← All scenarios

Scenario · Compound Incidents

Storage pressure and autovacuum failure

A sandboxed PostgreSQL incident — investigate with your own tools, submit a fix, and get deterministic Detect / Fix / Trap scoring.

L4 · 15–20 min · runs locally in Docker

Launch

Start this scenario

Boot it in a real PostgreSQL sandbox and investigate with psql, EXPLAIN and pg_stat_statements.

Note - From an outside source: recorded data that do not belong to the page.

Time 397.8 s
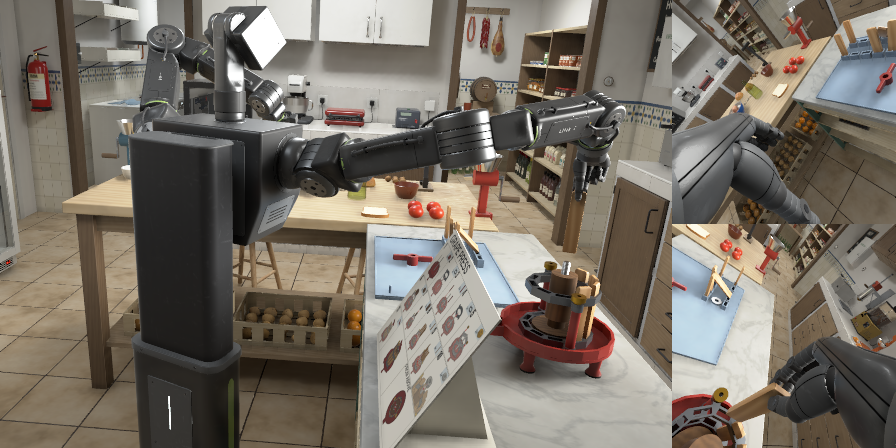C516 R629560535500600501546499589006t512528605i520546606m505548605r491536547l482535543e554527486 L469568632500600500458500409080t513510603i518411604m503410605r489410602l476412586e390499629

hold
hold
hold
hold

ride postgres start stage-11/10-storage-pressure-and-autovacuum-failure

Part of these paths

Show the postmortem & investigation hints spoilers
Storage pressure and autovacuum failure
Type: incident simulation · Topic: Compound Incidents · Level: L4 · Duration: 15–20 min
Launch: ride postgres start stage-11/10-storage-pressure-and-autovacuum-failure

POSTMORTEM (root cause · how it was found · the fix · lesson)
Root cause (compound): storage pressure on analytics_db with an underlying cleanup
failure. Autovacuum was disabled on `events` and update/delete churn left a large
dead-tuple load, so the table kept growing and space was never reclaimed. The storage
symptom and the vacuum failure are the same problem — and reaching for VACUUM FULL
(a heavy exclusive-lock rewrite) or an index is the wrong move. app_db was a healthy
decoy.

How it was found: pg_stat_user_tables showed high n_dead_tup with no recent
autovacuum; pg_class.reloptions showed autovacuum_enabled = false on events.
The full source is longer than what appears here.